Migrating Data Using ESM

Visit the ESM download address, and download the migrator-linux-amd64 installation package.
Use SCP to upload the downloaded migrator-linux-amd64 to a path on the Linux ECS.

Run the following command in the above path on the Linux ECS to migrate index structures and data from the source cluster to the destination cluster:

# Full migration
./migrator-linux-amd64 -s http://source:9200 -d http://dest:9200 -x index_name -m admin:password -n admin:password --copy_settings --copy_mappings -w 5 -b 10

# Incremental migration
./migrator-linux-amd6 -s http://source:9200 -d http://dest:9200 -x index-test -m admin:password -n admin:password -w 5 -b 10 -q "timestamp:[\"2022-01-17 03:41:20\" TO \"2022-01-22 03:41:20\"]"

For commonly used parameters in the migration command, see Table 2. For even more information, see ESM documents.

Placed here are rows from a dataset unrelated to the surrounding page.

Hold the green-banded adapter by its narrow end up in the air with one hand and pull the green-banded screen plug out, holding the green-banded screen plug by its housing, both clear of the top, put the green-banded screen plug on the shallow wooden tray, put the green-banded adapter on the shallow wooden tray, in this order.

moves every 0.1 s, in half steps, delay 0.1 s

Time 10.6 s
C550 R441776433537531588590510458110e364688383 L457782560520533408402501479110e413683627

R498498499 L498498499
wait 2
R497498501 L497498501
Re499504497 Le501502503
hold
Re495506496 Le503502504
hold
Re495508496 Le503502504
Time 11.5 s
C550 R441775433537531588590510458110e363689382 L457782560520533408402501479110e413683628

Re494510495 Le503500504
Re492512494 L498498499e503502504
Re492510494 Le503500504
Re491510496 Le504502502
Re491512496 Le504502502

**Table 2** Commonly used parameters in ESM migration commands
Parameter	Example	Description
-s, --source=	http://source:9200	Address for accessing the source Elasticsearch cluster
-d, --dest=	http://dest:9200	Address for accessing the destination Elasticsearch cluster
-x, --src_indexes=	index_name index1,index2	The names of the indexes in the source cluster waiting to be migrated. A regular expression can be used to specify indexes. Separate multiple indexes using a comma (,).
-y, --dest_index=	index_name_rename	Index name in a destination cluster. You may specify just a single index name. If left blank, the source index names will be used.
-m, --source_auth=	admin:password	Username and password for accessing the source Elasticsearch cluster (only for security-mode clusters)
-n, --dest_auth=	admin:password	Username and password for accessing the destination Elasticsearch cluster (only for security-mode clusters)
-w, --workers=	5	The number of concurrent threads for bulk data reading. This parameter controls how fast data will be read from the source cluster. Default value: 1
-b, --bulk_size=	10	The bulk size for data reading. This parameter also controls how fast data will be read from the source cluster. Default value: 5 MB
--sliced_scroll_size	4	Size of sliced scroll. This parameter also controls how fast data will be read from the source cluster. Default value: 1
--copy_settings	-	Whether to migrate index settings in the source cluster
--copy_mappings	-	Whether to migrate index mappings in the source cluster
--buffer_count=	-	Number of files to be cached in the memory of the VM that hosts ESM. Default value: 100,000

After the data migration is completed, check data consistency by comparing the number of files.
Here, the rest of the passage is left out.